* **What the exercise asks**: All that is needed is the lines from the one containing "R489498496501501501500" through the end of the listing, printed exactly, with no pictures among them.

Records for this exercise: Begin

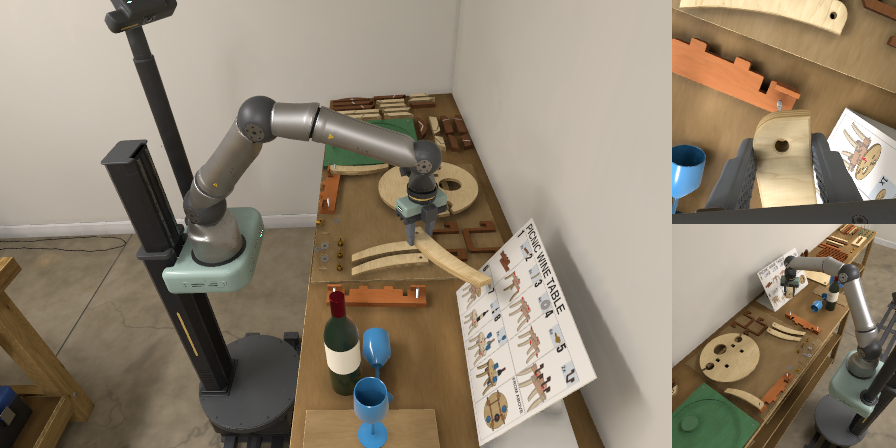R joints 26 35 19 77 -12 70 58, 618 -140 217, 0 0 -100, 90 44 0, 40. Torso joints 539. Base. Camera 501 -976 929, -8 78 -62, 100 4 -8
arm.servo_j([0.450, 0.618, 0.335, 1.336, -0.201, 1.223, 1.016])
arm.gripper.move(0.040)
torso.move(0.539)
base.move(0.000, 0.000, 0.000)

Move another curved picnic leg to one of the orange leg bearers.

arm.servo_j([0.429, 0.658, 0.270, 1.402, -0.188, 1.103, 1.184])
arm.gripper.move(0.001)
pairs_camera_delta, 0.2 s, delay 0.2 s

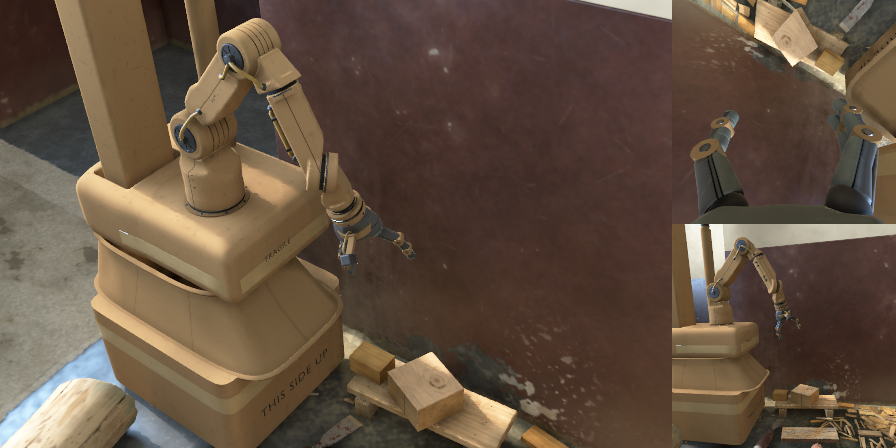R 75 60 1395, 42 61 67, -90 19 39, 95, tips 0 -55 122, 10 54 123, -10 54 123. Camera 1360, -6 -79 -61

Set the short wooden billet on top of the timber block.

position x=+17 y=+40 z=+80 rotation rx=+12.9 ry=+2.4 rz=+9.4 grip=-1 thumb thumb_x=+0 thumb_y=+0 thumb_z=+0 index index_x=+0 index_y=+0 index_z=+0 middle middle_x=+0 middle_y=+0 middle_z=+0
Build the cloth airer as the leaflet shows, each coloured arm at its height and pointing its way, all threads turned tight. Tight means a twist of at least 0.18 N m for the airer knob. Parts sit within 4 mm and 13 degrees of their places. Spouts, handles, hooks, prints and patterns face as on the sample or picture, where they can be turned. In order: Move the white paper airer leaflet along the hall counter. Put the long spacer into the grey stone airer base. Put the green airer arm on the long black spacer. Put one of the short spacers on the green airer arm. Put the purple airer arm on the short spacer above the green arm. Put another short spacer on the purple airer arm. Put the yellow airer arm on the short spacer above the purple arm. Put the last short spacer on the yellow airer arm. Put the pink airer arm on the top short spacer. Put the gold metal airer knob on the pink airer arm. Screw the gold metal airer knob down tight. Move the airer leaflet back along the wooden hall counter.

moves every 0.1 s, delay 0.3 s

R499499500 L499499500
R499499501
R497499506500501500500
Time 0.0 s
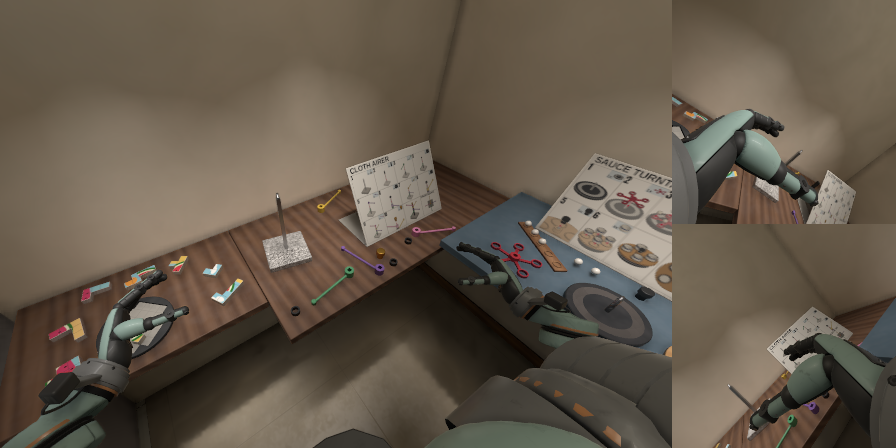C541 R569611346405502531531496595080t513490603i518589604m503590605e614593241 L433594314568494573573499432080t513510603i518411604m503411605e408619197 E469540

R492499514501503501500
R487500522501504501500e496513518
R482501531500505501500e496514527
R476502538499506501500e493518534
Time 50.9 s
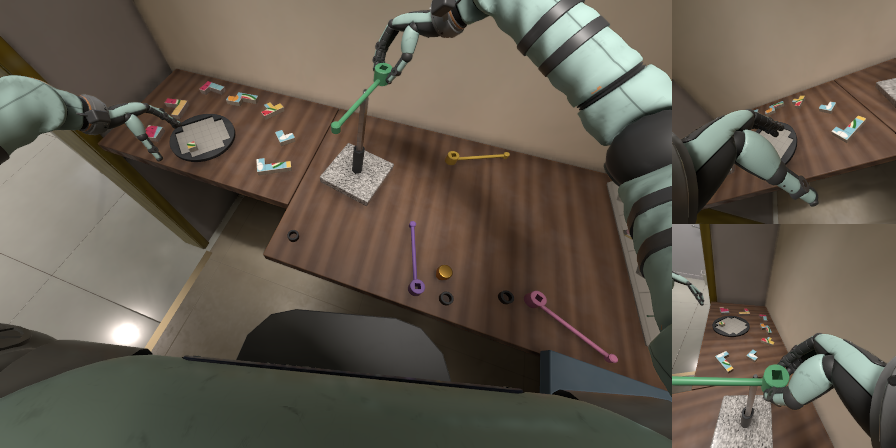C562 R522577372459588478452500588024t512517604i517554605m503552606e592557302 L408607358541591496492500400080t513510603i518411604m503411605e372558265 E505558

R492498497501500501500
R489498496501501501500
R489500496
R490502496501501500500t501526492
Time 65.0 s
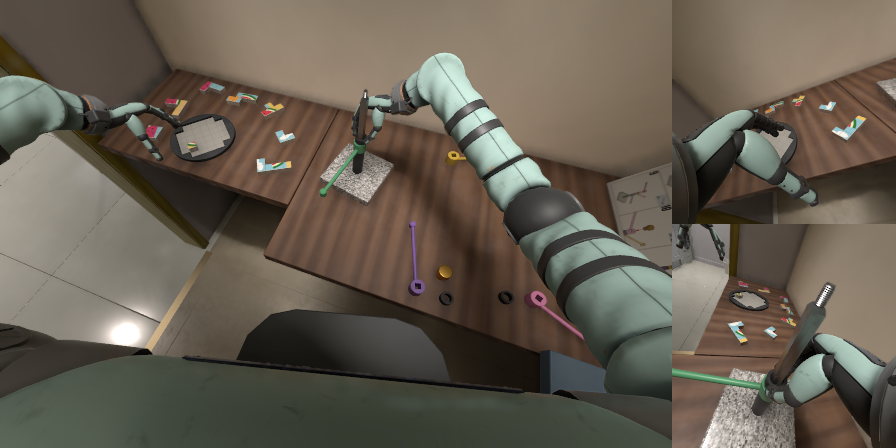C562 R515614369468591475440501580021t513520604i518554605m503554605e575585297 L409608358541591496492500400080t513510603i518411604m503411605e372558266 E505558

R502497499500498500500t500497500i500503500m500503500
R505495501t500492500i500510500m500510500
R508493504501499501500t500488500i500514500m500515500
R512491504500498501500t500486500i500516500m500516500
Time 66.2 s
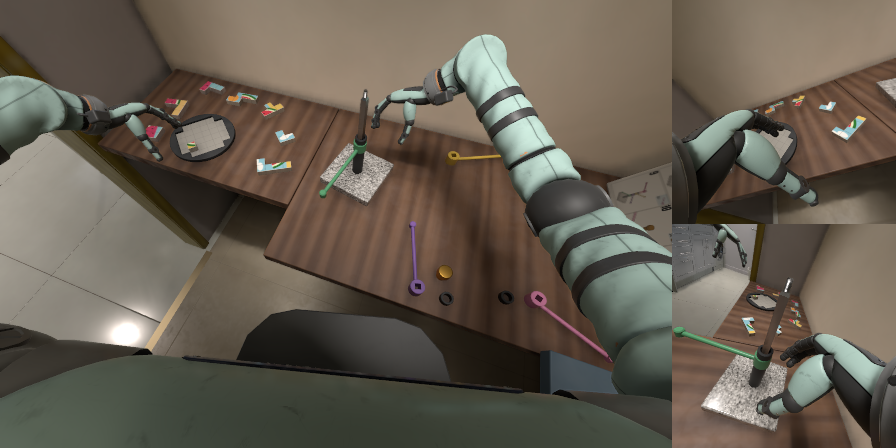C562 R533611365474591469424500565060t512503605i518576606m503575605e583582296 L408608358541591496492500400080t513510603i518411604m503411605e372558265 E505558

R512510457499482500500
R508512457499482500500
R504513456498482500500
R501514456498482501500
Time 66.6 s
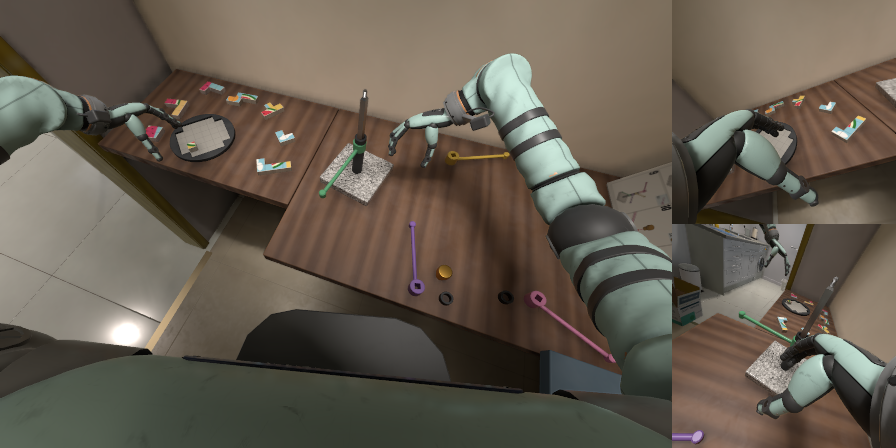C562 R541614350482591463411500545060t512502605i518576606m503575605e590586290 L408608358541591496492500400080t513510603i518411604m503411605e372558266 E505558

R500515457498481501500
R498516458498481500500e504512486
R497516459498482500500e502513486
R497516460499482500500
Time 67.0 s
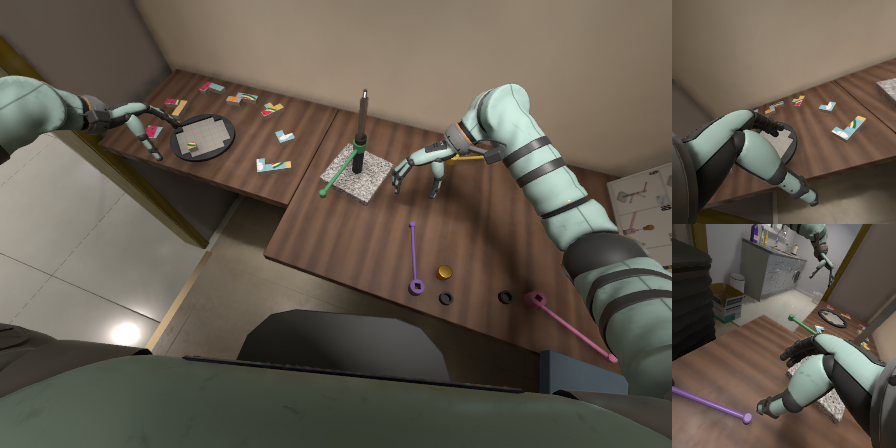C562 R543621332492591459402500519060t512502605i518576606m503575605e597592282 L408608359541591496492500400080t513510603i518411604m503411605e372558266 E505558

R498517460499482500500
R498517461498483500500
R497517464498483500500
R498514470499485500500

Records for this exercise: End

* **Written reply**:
R489498496501501501500
R489500496
R490502496501501500500t501526492
Time 65.0 s
C562 R515614369468591475440501580021t513520604i518554605m503554605e575585297 L409608358541591496492500400080t513510603i518411604m503411605e372558266 E505558

R502497499500498500500t500497500i500503500m500503500
R505495501t500492500i500510500m500510500
R508493504501499501500t500488500i500514500m500515500
R512491504500498501500t500486500i500516500m500516500
Time 66.2 s
C562 R533611365474591469424500565060t512503605i518576606m503575605e583582296 L408608358541591496492500400080t513510603i518411604m503411605e372558265 E505558

R512510457499482500500
R508512457499482500500
R504513456498482500500
R501514456498482501500
Time 66.6 s
C562 R541614350482591463411500545060t512502605i518576606m503575605e590586290 L408608358541591496492500400080t513510603i518411604m503411605e372558266 E505558

R500515457498481501500
R498516458498481500500e504512486
R497516459498482500500e502513486
R497516460499482500500
Time 67.0 s
C562 R543621332492591459402500519060t512502605i518576606m503575605e597592282 L408608359541591496492500400080t513510603i518411604m503411605e372558266 E505558

R498517460499482500500
R498517461498483500500
R497517464498483500500
R498514470499485500500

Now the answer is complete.